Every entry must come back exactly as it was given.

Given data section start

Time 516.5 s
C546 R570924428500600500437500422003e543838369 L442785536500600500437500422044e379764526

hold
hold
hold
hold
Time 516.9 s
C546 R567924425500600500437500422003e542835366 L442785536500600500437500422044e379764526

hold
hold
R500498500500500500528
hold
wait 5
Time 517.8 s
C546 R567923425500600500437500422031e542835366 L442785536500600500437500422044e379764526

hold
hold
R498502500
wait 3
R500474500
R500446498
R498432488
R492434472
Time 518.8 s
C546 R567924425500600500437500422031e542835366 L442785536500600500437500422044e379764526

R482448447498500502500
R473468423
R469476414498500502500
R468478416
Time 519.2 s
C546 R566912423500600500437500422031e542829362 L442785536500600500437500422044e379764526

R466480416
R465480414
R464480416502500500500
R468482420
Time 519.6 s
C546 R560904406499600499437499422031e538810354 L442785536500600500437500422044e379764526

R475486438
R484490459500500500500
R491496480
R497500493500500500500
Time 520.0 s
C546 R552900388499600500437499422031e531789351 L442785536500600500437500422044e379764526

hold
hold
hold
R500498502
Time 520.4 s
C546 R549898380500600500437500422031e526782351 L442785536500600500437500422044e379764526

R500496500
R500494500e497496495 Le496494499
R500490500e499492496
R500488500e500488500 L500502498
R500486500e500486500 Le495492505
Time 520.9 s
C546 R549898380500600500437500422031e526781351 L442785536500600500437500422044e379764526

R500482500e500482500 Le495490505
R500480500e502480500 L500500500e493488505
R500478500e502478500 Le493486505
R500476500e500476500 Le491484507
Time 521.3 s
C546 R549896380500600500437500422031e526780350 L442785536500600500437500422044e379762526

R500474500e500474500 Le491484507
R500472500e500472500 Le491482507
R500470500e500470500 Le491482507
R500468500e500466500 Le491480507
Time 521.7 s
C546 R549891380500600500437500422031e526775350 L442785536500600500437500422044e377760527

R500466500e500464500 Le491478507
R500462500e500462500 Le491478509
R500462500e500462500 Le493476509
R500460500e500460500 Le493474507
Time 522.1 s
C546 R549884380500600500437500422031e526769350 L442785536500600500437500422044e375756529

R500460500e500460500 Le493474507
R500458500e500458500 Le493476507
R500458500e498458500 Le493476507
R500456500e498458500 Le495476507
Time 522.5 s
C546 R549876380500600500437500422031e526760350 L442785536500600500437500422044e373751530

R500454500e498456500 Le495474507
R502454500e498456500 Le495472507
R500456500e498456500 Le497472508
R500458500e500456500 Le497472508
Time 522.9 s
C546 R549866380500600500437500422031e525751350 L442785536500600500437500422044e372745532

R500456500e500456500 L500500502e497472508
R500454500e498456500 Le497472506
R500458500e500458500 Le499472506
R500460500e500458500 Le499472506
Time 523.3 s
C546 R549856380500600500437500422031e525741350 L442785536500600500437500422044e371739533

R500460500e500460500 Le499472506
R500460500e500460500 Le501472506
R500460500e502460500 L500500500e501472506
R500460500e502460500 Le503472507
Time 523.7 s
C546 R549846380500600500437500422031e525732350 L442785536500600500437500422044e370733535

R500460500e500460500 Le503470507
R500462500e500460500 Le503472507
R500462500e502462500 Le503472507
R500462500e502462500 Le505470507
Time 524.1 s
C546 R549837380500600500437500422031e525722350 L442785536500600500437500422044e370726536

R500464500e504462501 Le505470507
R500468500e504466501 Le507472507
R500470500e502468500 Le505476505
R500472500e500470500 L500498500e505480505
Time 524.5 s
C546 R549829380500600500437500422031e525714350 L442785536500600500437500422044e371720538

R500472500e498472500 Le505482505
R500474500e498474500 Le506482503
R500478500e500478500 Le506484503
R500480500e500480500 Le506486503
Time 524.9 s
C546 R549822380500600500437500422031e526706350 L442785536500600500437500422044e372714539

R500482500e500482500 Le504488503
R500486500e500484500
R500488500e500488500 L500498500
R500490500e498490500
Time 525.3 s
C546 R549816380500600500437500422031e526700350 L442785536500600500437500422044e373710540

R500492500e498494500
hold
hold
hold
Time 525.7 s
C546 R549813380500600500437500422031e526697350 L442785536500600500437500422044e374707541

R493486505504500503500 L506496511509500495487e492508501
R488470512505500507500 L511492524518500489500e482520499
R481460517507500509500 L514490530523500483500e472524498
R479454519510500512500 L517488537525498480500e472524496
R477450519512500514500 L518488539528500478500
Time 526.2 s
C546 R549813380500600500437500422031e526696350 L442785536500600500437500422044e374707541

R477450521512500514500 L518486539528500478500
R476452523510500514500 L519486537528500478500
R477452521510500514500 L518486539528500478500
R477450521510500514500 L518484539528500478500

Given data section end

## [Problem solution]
Time 516.5 s
C546 R570924428500600500437500422003e543838369 L442785536500600500437500422044e379764526

hold
hold
hold
hold
Time 516.9 s
C546 R567924425500600500437500422003e542835366 L442785536500600500437500422044e379764526

hold
hold
R500498500500500500528
hold
wait 5
Time 517.8 s
C546 R567923425500600500437500422031e542835366 L442785536500600500437500422044e379764526

hold
hold
R498502500
wait 3
R500474500
R500446498
R498432488
R492434472
Time 518.8 s
C546 R567924425500600500437500422031e542835366 L442785536500600500437500422044e379764526

R482448447498500502500
R473468423
R469476414498500502500
R468478416
Time 519.2 s
C546 R566912423500600500437500422031e542829362 L442785536500600500437500422044e379764526

R466480416
R465480414
R464480416502500500500
R468482420
Time 519.6 s
C546 R560904406499600499437499422031e538810354 L442785536500600500437500422044e379764526

R475486438
R484490459500500500500
R491496480
R497500493500500500500
Time 520.0 s
C546 R552900388499600500437499422031e531789351 L442785536500600500437500422044e379764526

hold
hold
hold
R500498502
Time 520.4 s
C546 R549898380500600500437500422031e526782351 L442785536500600500437500422044e379764526

R500496500
R500494500e497496495 Le496494499
R500490500e499492496
R500488500e500488500 L500502498
R500486500e500486500 Le495492505
Time 520.9 s
C546 R549898380500600500437500422031e526781351 L442785536500600500437500422044e379764526

R500482500e500482500 Le495490505
R500480500e502480500 L500500500e493488505
R500478500e502478500 Le493486505
R500476500e500476500 Le491484507
Time 521.3 s
C546 R549896380500600500437500422031e526780350 L442785536500600500437500422044e379762526

R500474500e500474500 Le491484507
R500472500e500472500 Le491482507
R500470500e500470500 Le491482507
R500468500e500466500 Le491480507
Time 521.7 s
C546 R549891380500600500437500422031e526775350 L442785536500600500437500422044e377760527

R500466500e500464500 Le491478507
R500462500e500462500 Le491478509
R500462500e500462500 Le493476509
R500460500e500460500 Le493474507
Time 522.1 s
C546 R549884380500600500437500422031e526769350 L442785536500600500437500422044e375756529

R500460500e500460500 Le493474507
R500458500e500458500 Le493476507
R500458500e498458500 Le493476507
R500456500e498458500 Le495476507
Time 522.5 s
C546 R549876380500600500437500422031e526760350 L442785536500600500437500422044e373751530

R500454500e498456500 Le495474507
R502454500e498456500 Le495472507
R500456500e498456500 Le497472508
R500458500e500456500 Le497472508
Time 522.9 s
C546 R549866380500600500437500422031e525751350 L442785536500600500437500422044e372745532

R500456500e500456500 L500500502e497472508
R500454500e498456500 Le497472506
R500458500e500458500 Le499472506
R500460500e500458500 Le499472506
Time 523.3 s
C546 R549856380500600500437500422031e525741350 L442785536500600500437500422044e371739533

R500460500e500460500 Le499472506
R500460500e500460500 Le501472506
R500460500e502460500 L500500500e501472506
R500460500e502460500 Le503472507
Time 523.7 s
C546 R549846380500600500437500422031e525732350 L442785536500600500437500422044e370733535

R500460500e500460500 Le503470507
R500462500e500460500 Le503472507
R500462500e502462500 Le503472507
R500462500e502462500 Le505470507
Time 524.1 s
C546 R549837380500600500437500422031e525722350 L442785536500600500437500422044e370726536

R500464500e504462501 Le505470507
R500468500e504466501 Le507472507
R500470500e502468500 Le505476505
R500472500e500470500 L500498500e505480505
Time 524.5 s
C546 R549829380500600500437500422031e525714350 L442785536500600500437500422044e371720538

R500472500e498472500 Le505482505
R500474500e498474500 Le506482503
R500478500e500478500 Le506484503
R500480500e500480500 Le506486503
Time 524.9 s
C546 R549822380500600500437500422031e526706350 L442785536500600500437500422044e372714539

R500482500e500482500 Le504488503
R500486500e500484500
R500488500e500488500 L500498500
R500490500e498490500
Time 525.3 s
C546 R549816380500600500437500422031e526700350 L442785536500600500437500422044e373710540

R500492500e498494500
hold
hold
hold
Time 525.7 s
C546 R549813380500600500437500422031e526697350 L442785536500600500437500422044e374707541

R493486505504500503500 L506496511509500495487e492508501
R488470512505500507500 L511492524518500489500e482520499
R481460517507500509500 L514490530523500483500e472524498
R479454519510500512500 L517488537525498480500e472524496
R477450519512500514500 L518488539528500478500
Time 526.2 s
C546 R549813380500600500437500422031e526696350 L442785536500600500437500422044e374707541

R477450521512500514500 L518486539528500478500
R476452523510500514500 L519486537528500478500
R477452521510500514500 L518486539528500478500
R477450521510500514500 L518484539528500478500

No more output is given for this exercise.